In some cases, it is desirable to co-deposit two or more metals resulting in an electroplated alloy deposit. Depending on the alloy system, an electroplated alloy may be solid solution strengthened or precipitation hardened by heat treatment to improve the plating’s physical and chemical properties. Nickel-Cobalt is a common electroplated alloy.
Metal matrix composite plating can be manufactured when a substrate is plated in a bath containing a suspension of ceramic particles. Careful selection of the size and composition of the particles can fine-tune the deposit for wear resistance, high temperature performance, or mechanical strength. Tungsten carbide, silicon carbide, chromium carbide, and aluminum oxide (alumina) are commonly used in composite electroplating.
Cadmium plating is under scrutiny because of the environmental toxicity of the cadmium metal. Cadmium plating is widely used in some applications in the aerospace, military, and aviation fields. However, it is being phased out due to its toxicity. Military and Aerospace components manufacturers, such as Amphenol Aerospace, have recently been exploring drop-in electroplating replacements for use with currently fielded equipment in order to support the phaseout of the dangerous finish. Cadmium plating (or cad. plating) offers a long list of technical advantages such as excellent corrosion resistance even at relatively low thickness and in salt atmospheres, softness and malleability, freedom from sticky and/or bulky corrosion products, galvanic compatibility with aluminum, freedom from stick-slip thus allowing reliable torquing of plated threads, can be dyed to many colors and clear, has good lubricity and solderability, and works well either as a final finish or as a paint base. If environmental concerns matter, in most aspects cadmium plating can be directly replaced with gold plating as it shares most of the material properties, but gold is more expensive and cannot serve as a paint base.
Nickel electroplating is a process of depositing nickel onto a metal part. Parts to be plated must be clean and free of dirt, corrosion, and defects before plating can begin. To clean and protect the part during the plating process, a combination of heat treating, cleaning, masking, pickling, and etching may be used. Once the piece has been prepared it is immersed into an electrolyte solution and is used as the cathode. The nickel anode is dissolved into the electrolyte to form nickel ions. The ions travel through the solution and deposit on the cathode.
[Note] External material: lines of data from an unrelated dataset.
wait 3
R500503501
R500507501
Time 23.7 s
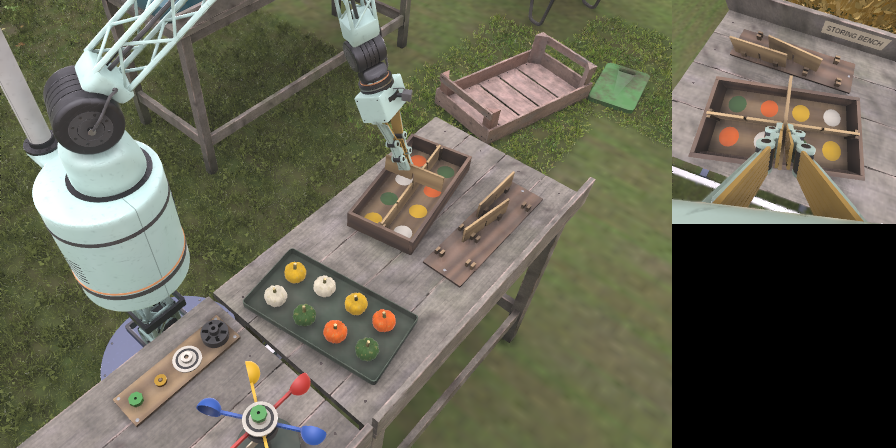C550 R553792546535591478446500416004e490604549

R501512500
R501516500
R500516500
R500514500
Electroless nickel plating, also known as enickel and NiP, offers many advantages: uniform layer thickness over most complicated surfaces, direct plating of ferrous metals (steel), superior wear and corrosion resistance compared to electroplated nickel or chrome. Much of the chrome plating done in aerospace industry can be replaced with electroless nickel plating, again environmental costs, costs of hexavalent chromium waste disposal and notorious tendency of uneven current distribution favor electroless nickel plating.